Our Heroine’s father, Jon Ymirson, lived in his library. Shelves he’d hammered up from oaks he’d felled himself spanned all the walls, which were fifteen feet high and bookfilled beyond saturation; Ymirson had read each word and written many himself. He’d not, however, as went the popular lore, fattened and slaughtered the very lambs that had died to vellum the parchments.
Our Heroine found him seated quietly in a chair by his unblazing fireplace, staring blankly at a pile of books on the floor, and she set her bag of groceries down beside him.
“Papa, it’s me!”
“Emily?”
“No, Pa, it’s me. Your daughter.”
“Where is Emily?”
“She’s not here, Pa.”
“Where is she?”
“She’ll be home soon.”3
“I must speak to
her. It is of the most utter importance.”
“She and I just went shopping together. She knows how you hate shopping, so she didn’t want to drag you along. I brought you some groceries.”
“Oh. That is very nice of you. How much should I tip? I am not familiar with the currency here. I will just have to trust you to tell me.”
“No tip necessary, Pa. I’m happy to do you such favors.”

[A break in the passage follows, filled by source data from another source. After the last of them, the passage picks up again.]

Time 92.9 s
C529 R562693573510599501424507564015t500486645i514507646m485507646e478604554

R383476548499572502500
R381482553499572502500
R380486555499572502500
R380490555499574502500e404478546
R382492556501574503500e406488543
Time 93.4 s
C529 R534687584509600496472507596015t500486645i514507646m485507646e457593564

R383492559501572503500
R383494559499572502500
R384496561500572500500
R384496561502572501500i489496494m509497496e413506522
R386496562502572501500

“Oh… That is very nice of you.”
“I brought you some buttermilk.”
“Buttermilk? But where is my wife?”
“She’s in the town. Here, just a minute. I have something else for you, too. Let me get a bowl and crack these open… All right, now, take a whiff of this. What’s it remind you of?”
“Hmm… It is like the volcanoes of Vanaheim. We are in Vanaheim?”4
“No, New Crúiskeen, Pa. Upstate New Uruk. The United States. It’s Mom’s home town, remember?”

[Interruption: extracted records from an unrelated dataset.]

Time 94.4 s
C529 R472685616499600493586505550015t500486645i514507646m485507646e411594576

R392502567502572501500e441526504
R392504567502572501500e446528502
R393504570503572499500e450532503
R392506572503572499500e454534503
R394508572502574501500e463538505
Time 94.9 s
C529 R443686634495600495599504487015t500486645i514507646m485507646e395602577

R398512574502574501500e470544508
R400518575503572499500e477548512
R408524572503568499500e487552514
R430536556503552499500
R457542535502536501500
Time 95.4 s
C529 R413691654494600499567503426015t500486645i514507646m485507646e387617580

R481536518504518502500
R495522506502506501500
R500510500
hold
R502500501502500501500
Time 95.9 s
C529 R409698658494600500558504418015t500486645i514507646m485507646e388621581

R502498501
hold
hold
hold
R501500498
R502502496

“No. Some mistake has been made. I should not be here. You must fetch me my papers.”
“Your papers are all in order, Pa. Don’t worry. You and Mom will be back in Vanaheim soon enough. Magnus Valison—”
“Hmph. I have never liked that man.5 He has always had his eye on my Emily, I am sure.”
“I know, Pa. Everybody always had their eye on Mom.”
“Oh, my daughter! How are you? It is so nice to see you, my dear. You appear so strange to me, though. You are looking so old and tired!”
“I’m doing fine, Pa. Thanks for asking.”
“Hmm. You are welcome, dear thing. It is good news to my ears to hear that you are so fine, though. But where have you said that your mother has gone? She is not with Magnus Valison, is she?”
Magnus Valison, surprisingly enough, was fond of playing the fool. Our Heroine was thirteen when she first met him—during the L’anse aux Meadows case6—but he treated her as if she were three. This disappointed her somewhat, since she’d only recently read Itallo, and it had filled her with such readerly pleasure that she’d been compelled to plow immediately through his various other novels of the fifties and sixties—all of which she’d enjoyed—and so she’d initially been quite excited about being introduced to him. But that excitement dissolved with his first words.